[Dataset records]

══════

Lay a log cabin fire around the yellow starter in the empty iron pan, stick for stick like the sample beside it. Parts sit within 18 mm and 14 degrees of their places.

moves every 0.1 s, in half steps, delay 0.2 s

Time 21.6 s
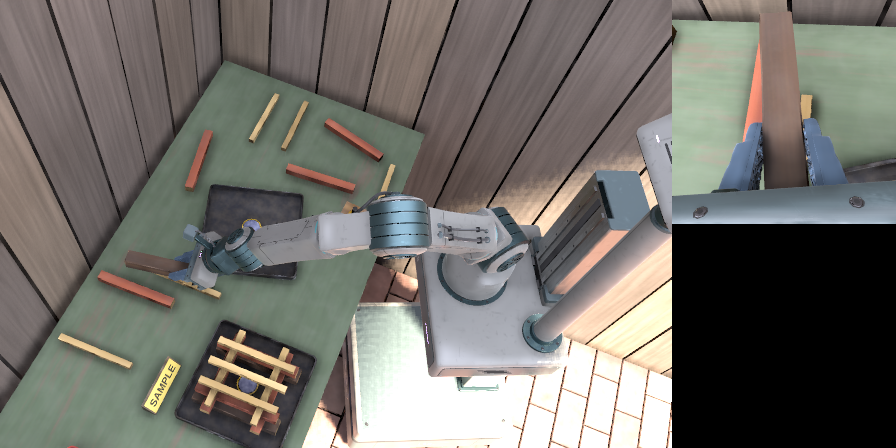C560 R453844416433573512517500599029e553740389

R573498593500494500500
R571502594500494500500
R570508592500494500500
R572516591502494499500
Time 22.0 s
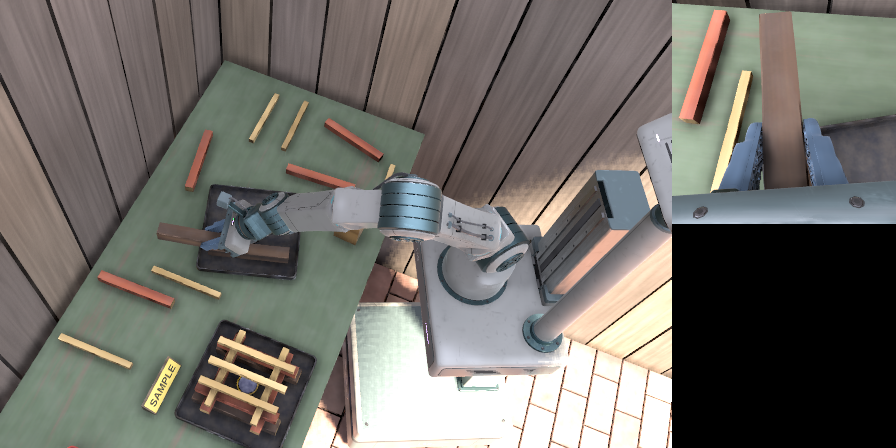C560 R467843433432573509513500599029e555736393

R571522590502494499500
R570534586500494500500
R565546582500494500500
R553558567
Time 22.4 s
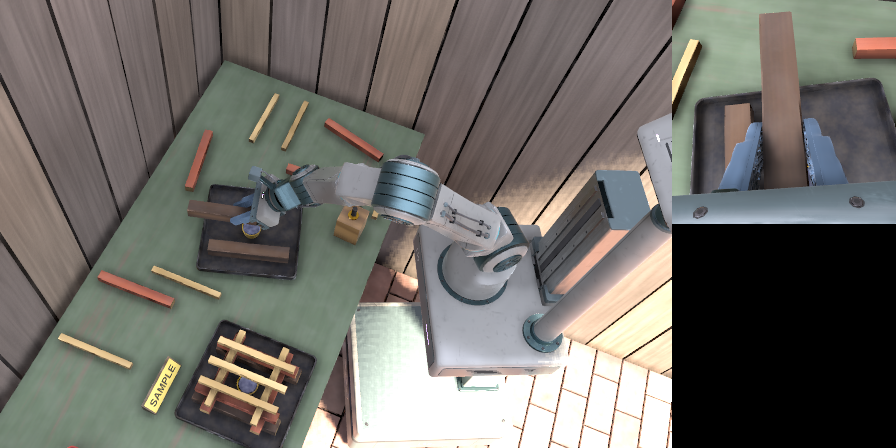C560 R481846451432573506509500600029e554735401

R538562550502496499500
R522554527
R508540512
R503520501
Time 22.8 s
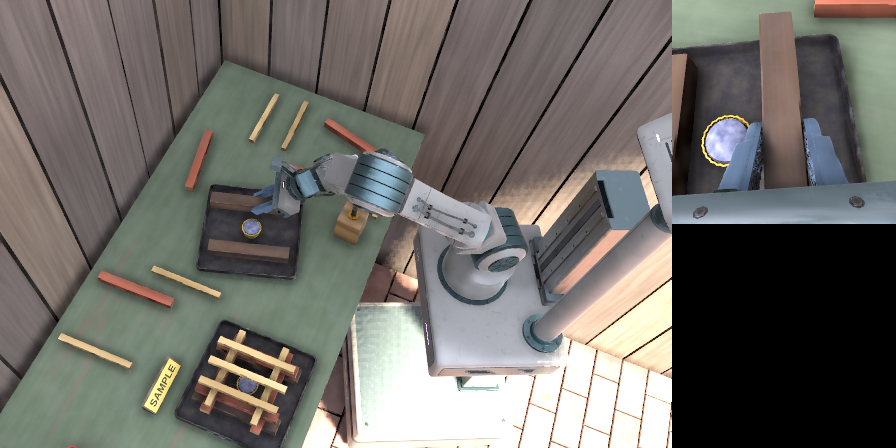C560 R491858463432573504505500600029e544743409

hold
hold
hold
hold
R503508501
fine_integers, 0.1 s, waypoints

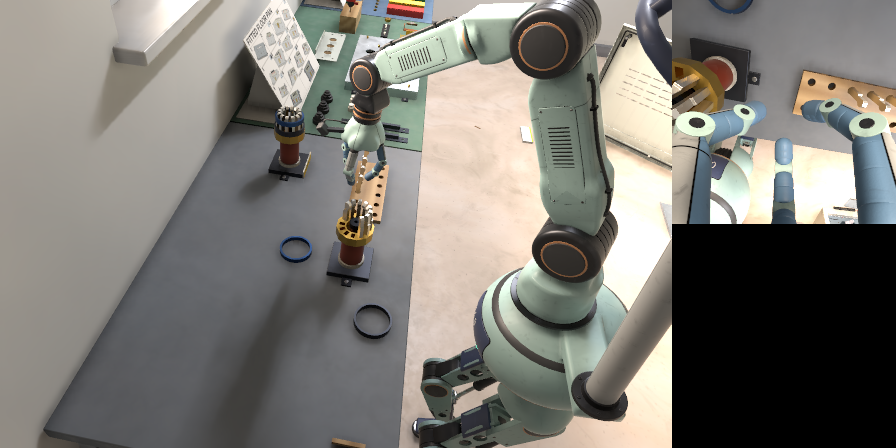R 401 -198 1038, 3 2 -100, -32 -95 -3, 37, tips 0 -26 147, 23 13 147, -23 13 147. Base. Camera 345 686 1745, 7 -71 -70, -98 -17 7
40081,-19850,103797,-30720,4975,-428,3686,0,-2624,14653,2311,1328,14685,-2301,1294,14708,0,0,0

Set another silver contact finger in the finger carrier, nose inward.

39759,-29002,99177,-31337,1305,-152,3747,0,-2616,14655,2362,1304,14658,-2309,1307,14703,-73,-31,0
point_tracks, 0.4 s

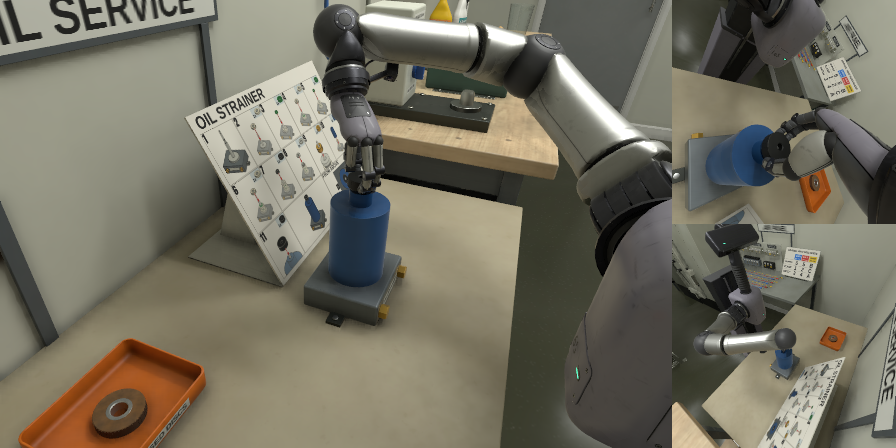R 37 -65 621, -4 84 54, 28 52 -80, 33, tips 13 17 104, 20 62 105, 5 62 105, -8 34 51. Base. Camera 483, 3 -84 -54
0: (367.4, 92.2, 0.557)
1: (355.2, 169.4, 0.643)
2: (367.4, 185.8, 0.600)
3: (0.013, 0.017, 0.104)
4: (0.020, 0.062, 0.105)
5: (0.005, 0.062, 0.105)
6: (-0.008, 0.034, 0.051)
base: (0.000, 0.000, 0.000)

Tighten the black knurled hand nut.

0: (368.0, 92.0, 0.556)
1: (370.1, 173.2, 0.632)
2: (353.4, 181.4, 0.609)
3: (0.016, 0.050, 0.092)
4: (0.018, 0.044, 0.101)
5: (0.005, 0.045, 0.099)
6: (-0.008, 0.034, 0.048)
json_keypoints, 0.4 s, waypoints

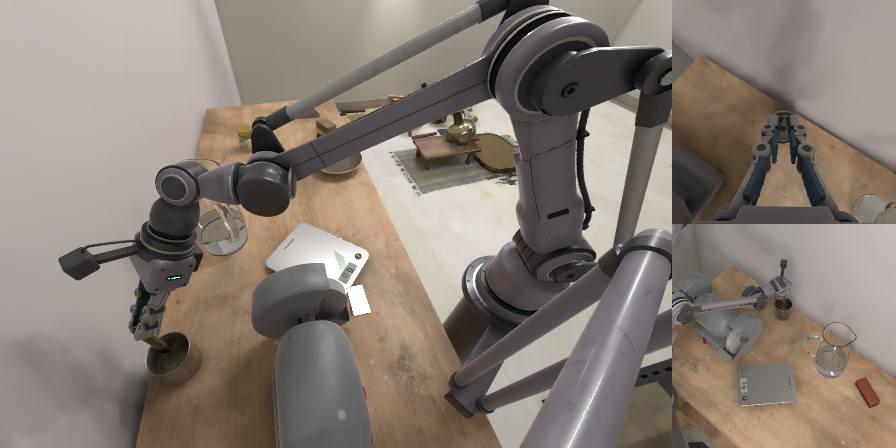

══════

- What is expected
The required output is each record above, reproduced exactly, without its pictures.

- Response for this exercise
Lay a log cabin fire around the yellow starter in the empty iron pan, stick for stick like the sample beside it. Parts sit within 18 mm and 14 degrees of their places.

moves every 0.1 s, in half steps, delay 0.2 s

Time 21.6 s
C560 R453844416433573512517500599029e553740389

R573498593500494500500
R571502594500494500500
R570508592500494500500
R572516591502494499500
Time 22.0 s
C560 R467843433432573509513500599029e555736393

R571522590502494499500
R570534586500494500500
R565546582500494500500
R553558567
Time 22.4 s
C560 R481846451432573506509500600029e554735401

R538562550502496499500
R522554527
R508540512
R503520501
Time 22.8 s
C560 R491858463432573504505500600029e544743409

hold
hold
hold
hold
R503508501
fine_integers, 0.1 s, waypoints

R 401 -198 1038, 3 2 -100, -32 -95 -3, 37, tips 0 -26 147, 23 13 147, -23 13 147. Base. Camera 345 686 1745, 7 -71 -70, -98 -17 7
40081,-19850,103797,-30720,4975,-428,3686,0,-2624,14653,2311,1328,14685,-2301,1294,14708,0,0,0

Set another silver contact finger in the finger carrier, nose inward.

39759,-29002,99177,-31337,1305,-152,3747,0,-2616,14655,2362,1304,14658,-2309,1307,14703,-73,-31,0
point_tracks, 0.4 s

R 37 -65 621, -4 84 54, 28 52 -80, 33, tips 13 17 104, 20 62 105, 5 62 105, -8 34 51. Base. Camera 483, 3 -84 -54
0: (367.4, 92.2, 0.557)
1: (355.2, 169.4, 0.643)
2: (367.4, 185.8, 0.600)
3: (0.013, 0.017, 0.104)
4: (0.020, 0.062, 0.105)
5: (0.005, 0.062, 0.105)
6: (-0.008, 0.034, 0.051)
base: (0.000, 0.000, 0.000)

Tighten the black knurled hand nut.

0: (368.0, 92.0, 0.556)
1: (370.1, 173.2, 0.632)
2: (353.4, 181.4, 0.609)
3: (0.016, 0.050, 0.092)
4: (0.018, 0.044, 0.101)
5: (0.005, 0.045, 0.099)
6: (-0.008, 0.034, 0.048)
json_keypoints, 0.4 s, waypoints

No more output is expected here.